Gibson works with this idea throughout his book but deals with it most explicitly in a chapter on Fanon's theorization of the lived experience of resistance in the Algerian revolution. Gibson shows that for Fanon military strategies must be subordinated to the political task of bringing into being a `whole universe of resistances'. In Mexico the Zapatista army uses its guns only to create the space for politics and in Durban the movements against disconnections and evictions use their legal arsenal in the same way. In each case the refusal of an elite politics is premised on the desire to develop radically democratic alternatives that are just too large, too multiple and too immediate to be co-opted or mediated. Gibson goes on to show that for Fanon this process requires a constant defense of imagination and creation of the spaces and attitudes necessary for self-creating cultural regeneration. Gibson also explores, in illuminating depth, how Fanon sees the openness, fluidity and instability of this kind of social movement as the key to transcending the Manichean binaries of both colonialism and many responses to it. So for example if colonialism employs its medical technologies in its project of domination the colonized will often develop a deep suspicion of these technologies. But when, in Fanon's words, the doctor is `sleeping on the ground with the men and women of the mechatas, living the drama of the people' then, in Gibson's words `lived experience...liberates and transgresses the restrictive physical and mental boundaries of the colonial...order.'
State seeks to mobilize particular nationalist discourses to produce good citizens - citizens who only take what they can afford and are obedient and docile in the face of the systematic and often violent exclusion of the poor from the means to life. Citizens, who, in other words, wait patiently for things to get better while they get worse. The World Bank, and its academics, journalists and NGOs, seek to mobilize a universalizing set of discourses to produce The Poor - a universal category of people
whose material circumstances are a consequence of the venality of other poor people, inefficiencies on the part of the state and the delusion that they are victims of larger structural forces. Overcoming this delusion and developing entrepreneurship and survivalist organizations that offer mutual support are presented as the only grounds for hope. As these ideological pincers close more tightly the courage and imagination recommended by Fanon and very eloquently explored by Nigel Gibson become ever more necessary and generative.

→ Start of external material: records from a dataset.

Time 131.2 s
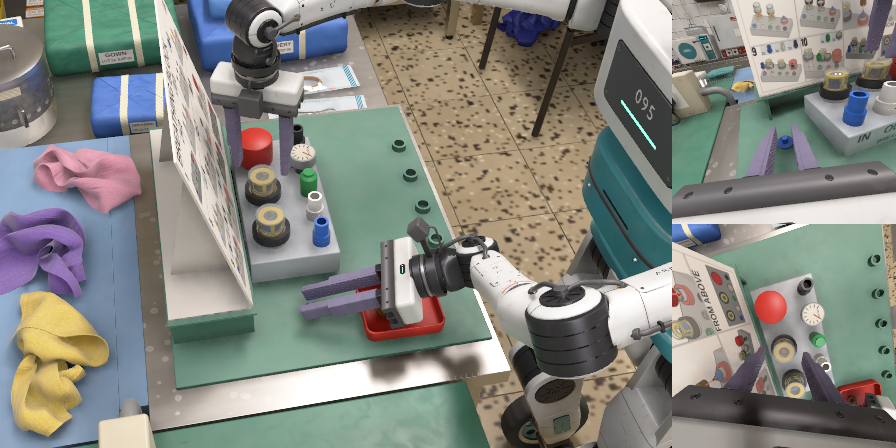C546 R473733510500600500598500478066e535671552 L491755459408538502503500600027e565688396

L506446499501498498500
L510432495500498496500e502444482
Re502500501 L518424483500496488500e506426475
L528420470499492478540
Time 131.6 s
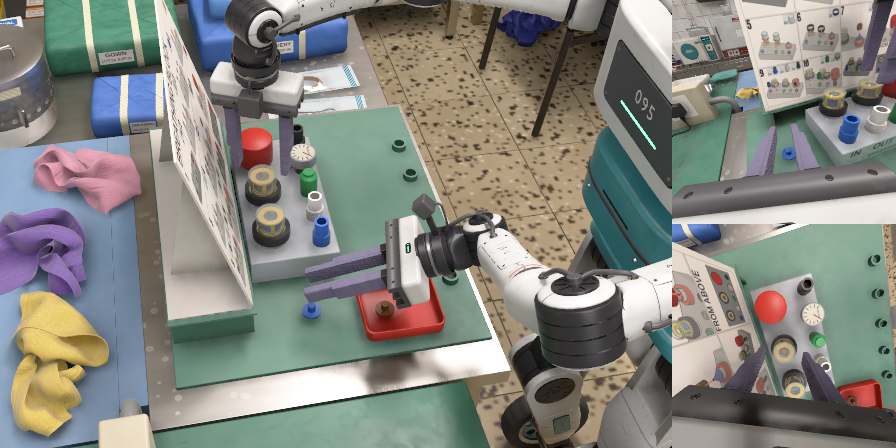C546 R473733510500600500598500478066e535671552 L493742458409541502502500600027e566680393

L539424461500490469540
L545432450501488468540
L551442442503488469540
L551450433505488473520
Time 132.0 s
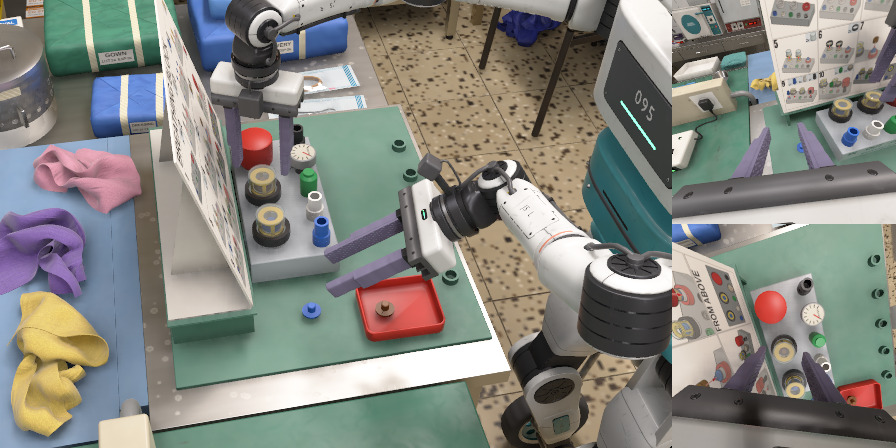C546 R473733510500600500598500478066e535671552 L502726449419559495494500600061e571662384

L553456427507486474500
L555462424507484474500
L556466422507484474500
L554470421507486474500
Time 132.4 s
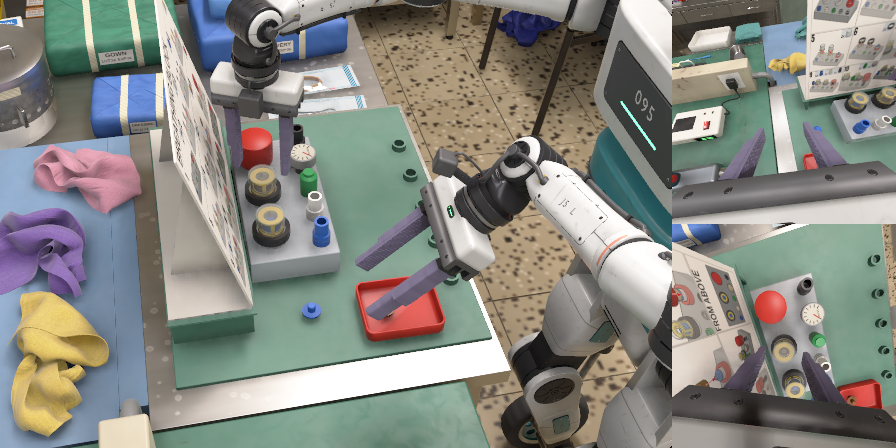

Nigel Gibson has made a superb and accessible contribution to the study of Fanon. There is no better introductory text and this book is also essential reading for the serious Fanon scholar. But don't let that rare achievement fool you into assuming that the rest of the titles in Polity's Key Contemporary Thinkers series are of equal value. Valerie Kennedy's book on Edward Said is miserably and irredeemably stunted. So it goes.